Some providers allow employee benefit consultants to be paid for constructing a default fund on behalf of an employer by increasing the annual management charge paid by members. These are known as blended fund charges.

The extra charge, which experts say is usually between 8 basis points and 15 basis points, is then rebated to the EBC by the provider.

Earlier this month, the Department for Work and Pensions confirmed consultancy charging will not be permitted for auto-enrolment, however it did not set out what falls under the definition of a consultancy charge.

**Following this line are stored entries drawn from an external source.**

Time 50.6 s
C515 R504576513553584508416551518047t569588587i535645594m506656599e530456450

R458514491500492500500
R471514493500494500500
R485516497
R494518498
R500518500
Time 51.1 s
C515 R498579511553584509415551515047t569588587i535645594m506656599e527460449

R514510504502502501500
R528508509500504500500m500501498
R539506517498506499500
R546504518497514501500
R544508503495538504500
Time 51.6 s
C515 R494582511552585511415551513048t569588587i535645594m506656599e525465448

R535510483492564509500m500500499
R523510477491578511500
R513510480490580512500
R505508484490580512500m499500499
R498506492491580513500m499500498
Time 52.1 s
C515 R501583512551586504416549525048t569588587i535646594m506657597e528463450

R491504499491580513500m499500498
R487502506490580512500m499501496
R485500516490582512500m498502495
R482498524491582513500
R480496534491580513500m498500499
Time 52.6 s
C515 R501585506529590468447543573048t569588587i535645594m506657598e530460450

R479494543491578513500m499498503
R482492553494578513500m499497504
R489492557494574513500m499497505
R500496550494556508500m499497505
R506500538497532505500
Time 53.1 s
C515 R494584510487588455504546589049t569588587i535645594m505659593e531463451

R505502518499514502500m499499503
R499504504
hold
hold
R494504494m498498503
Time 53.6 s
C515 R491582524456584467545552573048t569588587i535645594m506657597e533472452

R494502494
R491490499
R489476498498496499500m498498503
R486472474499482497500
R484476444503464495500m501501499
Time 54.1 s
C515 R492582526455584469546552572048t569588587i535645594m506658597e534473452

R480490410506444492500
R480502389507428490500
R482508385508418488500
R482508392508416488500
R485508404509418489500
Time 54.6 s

Legal & General pensions strategy director Adrian Boulding says: “The serious issue with blended funds is there is an ongoing revenue stream going to the investment adviser which is providing that service. To me that sounds like a consultancy charge and we should find a way to disclose it as such.

“The obvious solution is to have the FCA regulate the provision of advice to employers.”

Aviva corporate benefits head of policy John Lawson says: “If the DWP includes blended fund charges in its definition of a consultancy charge it will be a massive issue for some EBCs.”

Capita Employee Benefits and Towers Watson say they do not operate blended fund charges, while Mercer refuses to confirm whether it uses the charging method.

A DWP spokeswoman says: “This is not a priority area for us but we are still developing the detail of the regulations. Employers need to be able to understand what charges will be levied and what this price includes.”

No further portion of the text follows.